Na manhã do enterro da minha irmã, estranhamente acordei pensando em poesia. Mia adorava poesias e vez ou outra declamava algumas para mim, enquanto praticava solos no piano da sala. Dizia que música e poesia estavam inteiramente ligadas, como uma coisa só expressa em fomatos diferentes. Mia dizia que essa coisa era a emoção por trás dos versos ou notas.
Na manhã do seu enterro, acordei pensando em um poema do Charles Bukowski que ela recitara para mim certa vez, quando eu tinha cerca de dez anos e quebrei o braço ao cair da laranjeira que tínhamos no quintal.

"Me distraia para que a dor passe" eu pedi. E Mia falou que na vida, há momentos, em que a dor não vai passar só porque esquecemos dela por alguns segundos. Há momentos em que a dor fica, disse ela, e precisamos aguenta- la. Então, eu aguentei, segurei o choro e esperei até nosso pai chegar em casa. Foi um péssimo dia para duas garotas ficarem sozinhas, aquele. Enquanto esperávamos e as lágrimas pinicavam meus olhos, Mia segurou minha mão e recitou um poema sobre dor e, por alguma razão, me ajudou a sentir melhor. Embora aparentasse falar de uma dor diferente da que eu estava sentindo.
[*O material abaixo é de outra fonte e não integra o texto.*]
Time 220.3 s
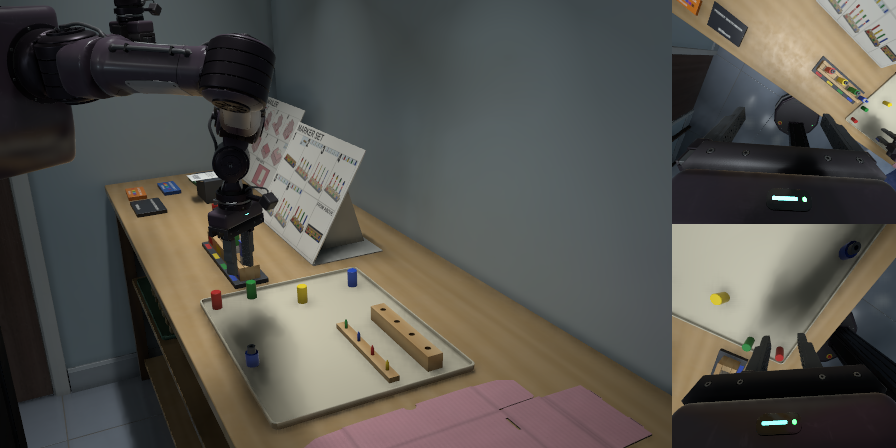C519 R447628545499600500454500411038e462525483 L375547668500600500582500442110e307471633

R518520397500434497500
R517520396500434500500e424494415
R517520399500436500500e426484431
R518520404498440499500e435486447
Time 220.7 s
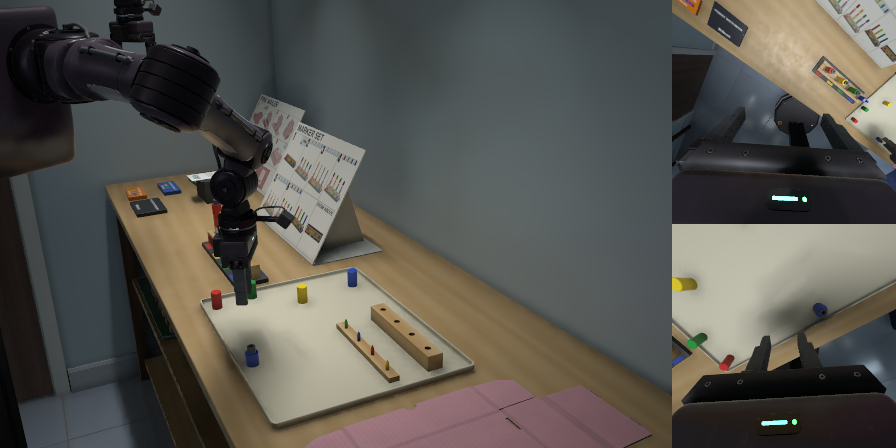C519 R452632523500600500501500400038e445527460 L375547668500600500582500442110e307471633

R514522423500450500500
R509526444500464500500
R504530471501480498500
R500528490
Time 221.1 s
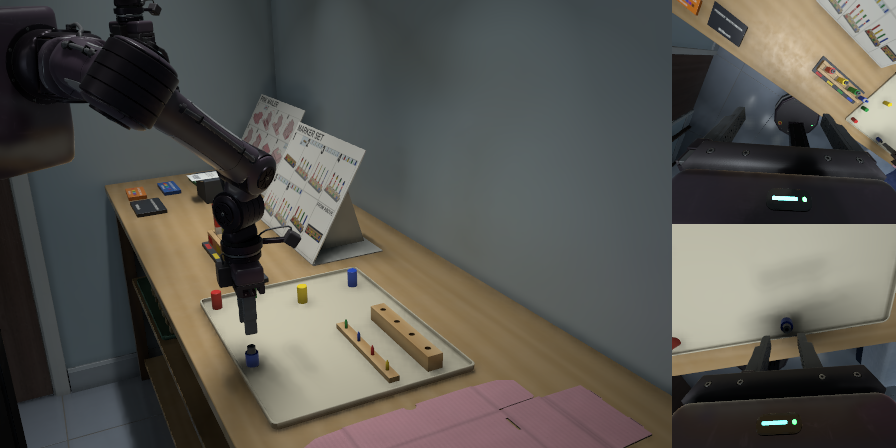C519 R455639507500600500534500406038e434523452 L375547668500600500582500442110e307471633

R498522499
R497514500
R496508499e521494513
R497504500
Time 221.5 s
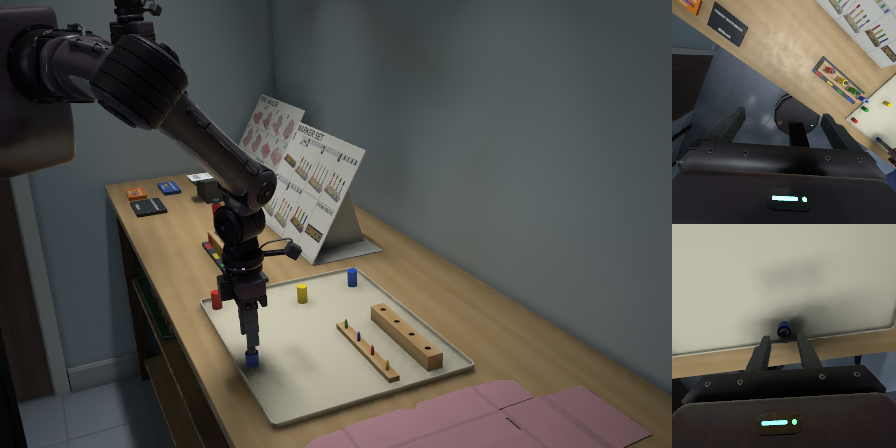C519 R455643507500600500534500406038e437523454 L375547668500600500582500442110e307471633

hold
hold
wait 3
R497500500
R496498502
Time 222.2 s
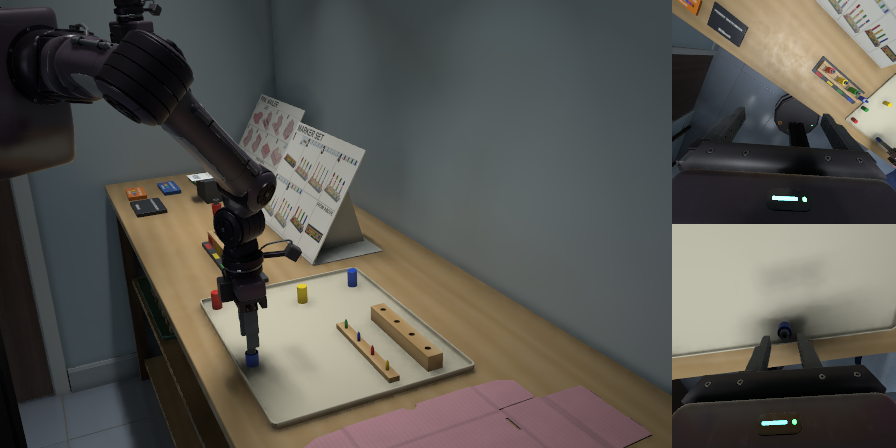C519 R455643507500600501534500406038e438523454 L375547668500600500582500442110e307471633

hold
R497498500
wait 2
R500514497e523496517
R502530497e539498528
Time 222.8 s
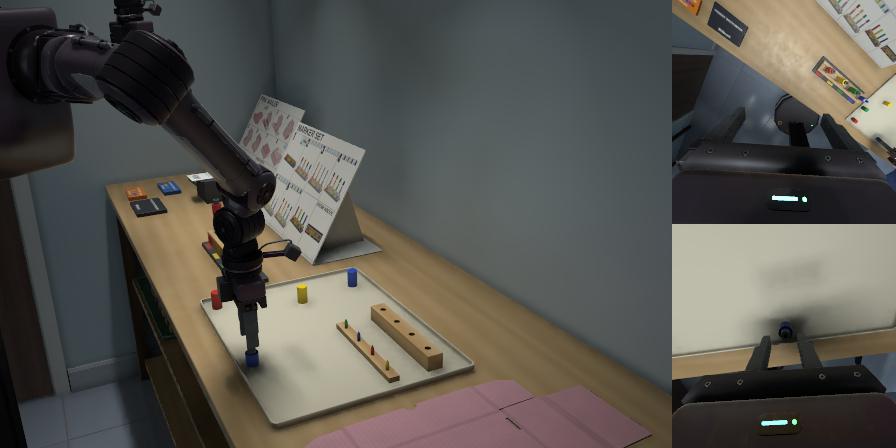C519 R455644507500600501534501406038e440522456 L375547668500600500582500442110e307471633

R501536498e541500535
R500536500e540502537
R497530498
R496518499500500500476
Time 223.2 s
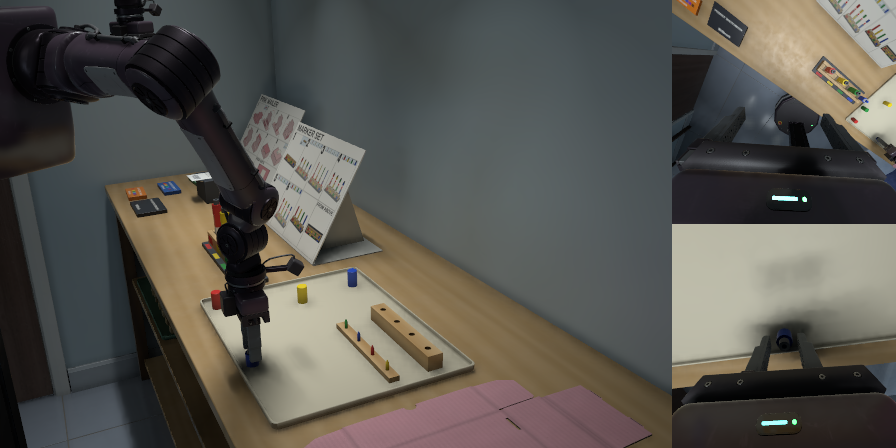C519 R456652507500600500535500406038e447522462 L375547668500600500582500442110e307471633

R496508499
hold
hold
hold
"A dor é uma coisa estranha.
Um gato que mata um pássaro,
um acidente de automóvel,
um incêndio...

A dor chega,
BANG,
e eis que ela te atinge.

É real.

E aos olhos de qualquer pessoa pareces um estúpido.
Como se te tornasses, de repente, num idiota.

E não há cura para isso,
a menos que encontres alguém
que compreenda realmente o que sentes
e te saiba ajudar..."

Quando Mia morreu fomos atingindo por uma dor aguda e inesperada. Uma angústia que se retorcia por dentro emaranhada em negação e pesar. A dor atingiu a todos que a conheceram e a amaram. E, como no poema, não havia cura para isso. E embora houvessem outras pessoas que sentiam o mesmo e poderiam compreender minha dor, não ajudava. Não sabíamos como ajudar uns aos outros.
Minha mãe se trancou no quarto de Mia, meu pai no escritório e eu... bom, eu passei a noite debruçada sobre o velho piano, arriscando as notas que constituíam o Réquiem de Mozart e errando por vezes demais. Enquanto lágrimas caíam e eu pensava em poesia. Porque dessa vez não pude segurar as lágrimas e esperar que meu pai viesse me salvar, dessa vez não era um braço quebrado, era um coração. E não só o meu. Como podíamos consertar uns aos outros agora? Todos quebrados e ilhados em cômodos difetentes da casa.

       Enquanto tentava acertar as notas no piano, me perguntei onde Mia estaria agora. Poderia me ouvir? Por que uma canção fúnebre era uma de suas favoritas?

Quer que eu a toque a manhã para você, Mia, antes que joguem terra e flores sobre sua pele fria?

Não veio resposta. Mas decidi que a tocaria mesmo assim.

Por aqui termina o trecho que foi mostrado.